New Tools for Protein Analysis
"Ciphergen (www.ciphergen.com) is committed to the development of new tools to aid investigators in the understanding of receptor structure and function," states Lee Lomas, Ph.D., director of biology research and development. "Although Ciphergen does not directly participate in the development of epitope tags, we do provide tools and reagents that allow these tags to be utilized for capture and detection directly by mass spectrometry."
For example, two array chemistries provide the capability to covalently attach a ’bait’ molecule to Ciphergen’s ProteinChip arrays through a primary amine coupling mechanism. This allows antibodies specific to tags (e.g., anti-mycmic-IgG for mycmic tags), small molecules (e.g., glutathione for GST fusion tags) and avidin (for biotinylation tags) to be immobilized followed by the selective extraction of the tagged protein.
Other types of interaction experiments include epitope mapping, whereby after capture of the protein of interest to the bait antibody, the complex is selectively digested, then washed to reveal the specific epitope sequence of the interaction and selective point mutation to demonstrate relative influence of specific amino acid residues within a binding site. This technology can be applied to modulation of off-site toxicity of peptide or protein therapeutics.

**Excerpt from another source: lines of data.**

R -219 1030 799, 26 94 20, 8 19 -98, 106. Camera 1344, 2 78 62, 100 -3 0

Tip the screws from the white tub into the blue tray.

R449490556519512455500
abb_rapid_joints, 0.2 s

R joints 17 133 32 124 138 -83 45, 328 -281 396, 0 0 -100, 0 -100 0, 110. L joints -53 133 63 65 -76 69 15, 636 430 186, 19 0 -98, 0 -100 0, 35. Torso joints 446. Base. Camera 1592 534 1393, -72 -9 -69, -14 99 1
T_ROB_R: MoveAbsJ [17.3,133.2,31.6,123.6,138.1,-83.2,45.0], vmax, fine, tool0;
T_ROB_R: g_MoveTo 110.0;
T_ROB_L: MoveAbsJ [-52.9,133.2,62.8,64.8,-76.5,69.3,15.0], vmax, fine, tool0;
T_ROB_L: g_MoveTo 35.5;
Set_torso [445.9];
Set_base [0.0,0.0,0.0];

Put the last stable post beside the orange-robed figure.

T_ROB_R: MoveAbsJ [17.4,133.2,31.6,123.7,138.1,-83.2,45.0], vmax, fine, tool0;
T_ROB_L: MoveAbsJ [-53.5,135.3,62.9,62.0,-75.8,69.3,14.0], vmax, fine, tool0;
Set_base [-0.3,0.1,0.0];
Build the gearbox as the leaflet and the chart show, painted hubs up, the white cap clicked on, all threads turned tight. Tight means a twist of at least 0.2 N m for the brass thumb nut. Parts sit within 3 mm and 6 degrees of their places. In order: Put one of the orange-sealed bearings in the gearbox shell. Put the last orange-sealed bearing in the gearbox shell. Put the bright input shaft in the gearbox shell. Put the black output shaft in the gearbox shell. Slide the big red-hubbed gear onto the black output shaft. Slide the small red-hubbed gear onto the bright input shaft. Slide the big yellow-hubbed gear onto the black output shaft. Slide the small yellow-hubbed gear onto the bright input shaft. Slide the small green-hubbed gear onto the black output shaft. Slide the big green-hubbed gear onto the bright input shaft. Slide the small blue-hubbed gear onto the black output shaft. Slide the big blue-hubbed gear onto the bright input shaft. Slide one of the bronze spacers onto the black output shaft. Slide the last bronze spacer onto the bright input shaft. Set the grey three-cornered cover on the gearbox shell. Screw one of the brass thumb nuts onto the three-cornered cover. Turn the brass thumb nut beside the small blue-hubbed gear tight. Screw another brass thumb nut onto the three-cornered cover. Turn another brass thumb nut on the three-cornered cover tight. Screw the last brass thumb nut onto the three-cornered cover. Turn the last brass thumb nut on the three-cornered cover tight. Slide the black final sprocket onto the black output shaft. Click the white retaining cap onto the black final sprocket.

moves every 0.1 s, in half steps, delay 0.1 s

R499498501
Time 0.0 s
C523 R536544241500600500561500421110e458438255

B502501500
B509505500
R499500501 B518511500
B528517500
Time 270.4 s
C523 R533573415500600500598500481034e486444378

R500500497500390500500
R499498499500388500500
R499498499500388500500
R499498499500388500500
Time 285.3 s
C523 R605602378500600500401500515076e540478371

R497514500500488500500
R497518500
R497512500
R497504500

"I also wish to stress our efforts in the Equalizer Bead Technology," continues Dr. Lomas. "The technique utilizes a combinatorial chemistry approach to generate affinity libraries of vast diversity. Each bead contains many copies of a single peptide ligand, used to selectively concentrate lower abundance proteins while removing the excess high abundant proteins. This approach increases the number of detectable proteins by threefold."

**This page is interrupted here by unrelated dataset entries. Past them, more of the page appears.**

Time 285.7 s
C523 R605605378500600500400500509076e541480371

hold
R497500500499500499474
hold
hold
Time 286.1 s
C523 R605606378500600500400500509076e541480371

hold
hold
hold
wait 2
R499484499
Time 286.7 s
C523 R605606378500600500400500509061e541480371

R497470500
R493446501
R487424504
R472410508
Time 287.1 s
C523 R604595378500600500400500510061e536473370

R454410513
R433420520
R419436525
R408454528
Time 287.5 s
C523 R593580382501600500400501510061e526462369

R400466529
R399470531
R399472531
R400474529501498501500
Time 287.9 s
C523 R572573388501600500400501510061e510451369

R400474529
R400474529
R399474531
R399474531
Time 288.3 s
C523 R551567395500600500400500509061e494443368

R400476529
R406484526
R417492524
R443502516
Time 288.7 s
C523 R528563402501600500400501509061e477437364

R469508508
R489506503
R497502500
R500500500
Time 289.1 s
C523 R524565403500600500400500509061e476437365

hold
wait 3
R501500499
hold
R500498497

Ciphergen has used this technology to identify several putative markers for ovarian cancer in serum samples from patients. These biomarkers form a panel currently under study in a large group of ovarian cancer patients.
Whither Epitope Tags?
While the use of epitope tags is providing a powerful infusion of energy into the study of vital signaling proteins and leading to new ways of blocking disease-causing signals, it is important to add a cautionary note. The assumption is made that the tag is a neutral addition to the proteins under investigation and will not affect their movement, binding, or localization in the cell. This assumption, of course, lies at the heart of the epitope-tagging technology, since if the tags change the performance of the proteins under consideration, the investigator could be led to erroneous conclusions.

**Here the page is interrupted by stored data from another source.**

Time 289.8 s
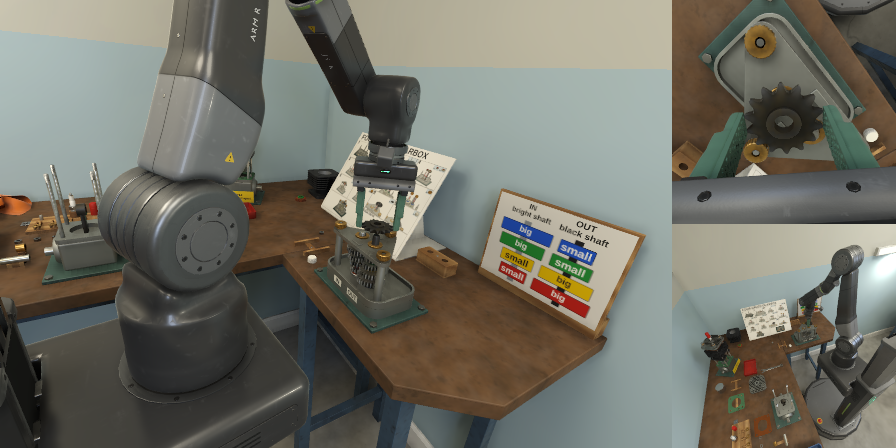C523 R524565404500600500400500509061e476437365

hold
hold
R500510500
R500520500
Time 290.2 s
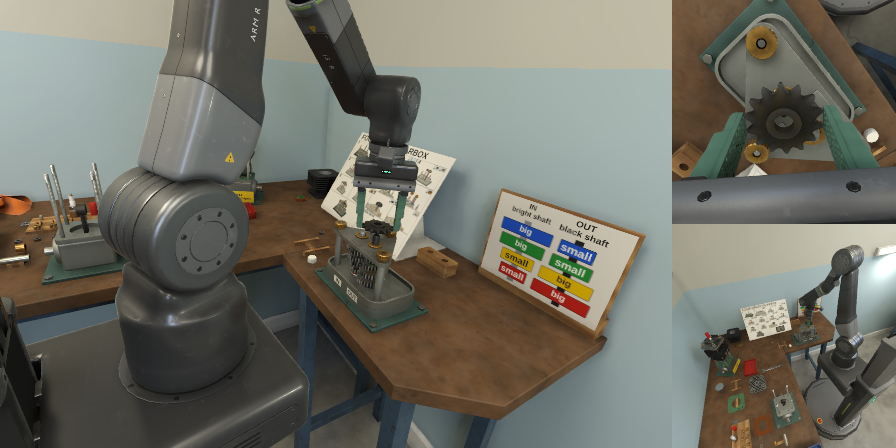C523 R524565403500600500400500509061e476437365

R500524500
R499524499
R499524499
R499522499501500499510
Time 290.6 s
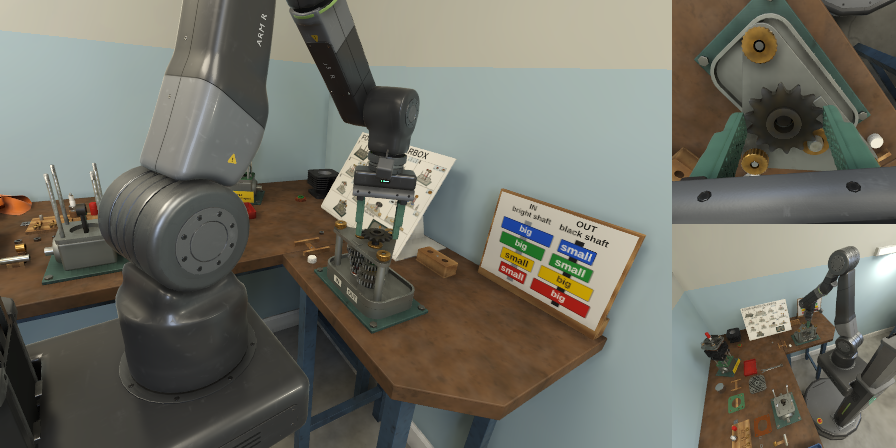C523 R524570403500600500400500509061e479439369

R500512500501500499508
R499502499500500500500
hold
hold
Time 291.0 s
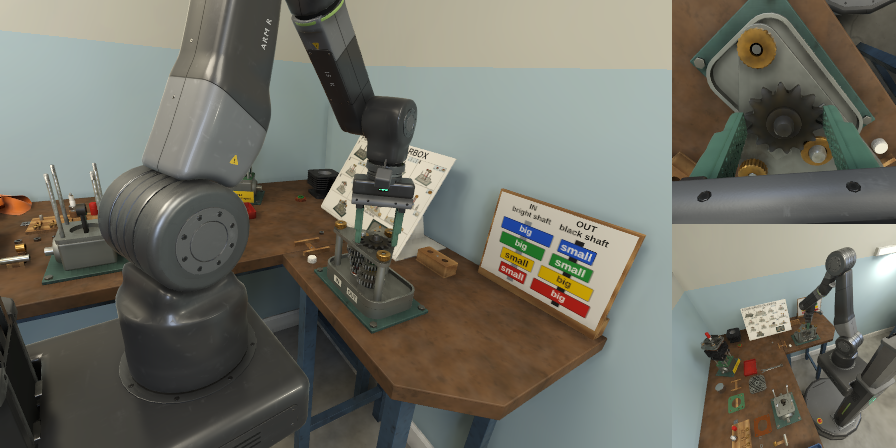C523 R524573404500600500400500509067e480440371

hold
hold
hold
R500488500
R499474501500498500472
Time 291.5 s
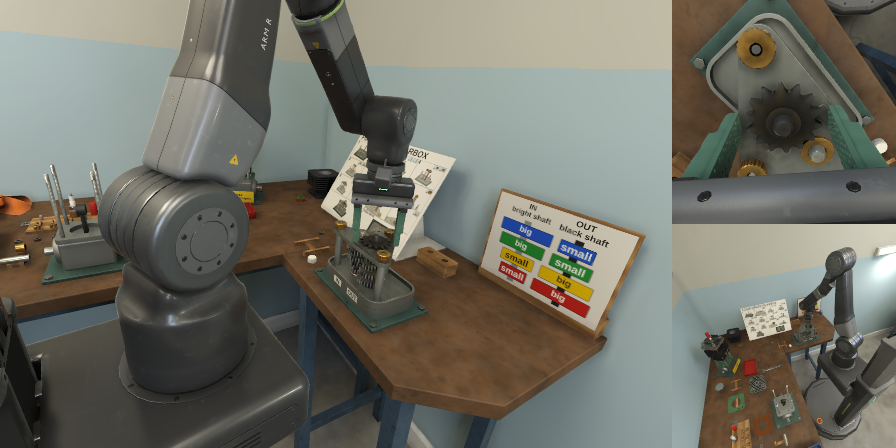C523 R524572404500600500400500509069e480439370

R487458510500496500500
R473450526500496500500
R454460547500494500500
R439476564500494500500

However, studies using epitope tags on the human gonadotrophin-releasing hormone receptor have demonstrated that epitope tagging alters its cellular localization and can obscure the effects of other mutations on this vital protein. While it is widely held that mutations occurring in human patients cause the receptor to be misrouted to the plasma membrane, this effect is suppressed by epitope tagging.
This observation has caused some molecular endocrinologists to accept a false conclusion, namely that mutations in the gonadotrophin receptor do not cause mis-direction of the receptor within the cell. Thus it is critical that these limitations of the technology be taken into account and controlled for. Otherwise companies in search of new drugs affecting cellular signaling may find themselves led down blind alleys.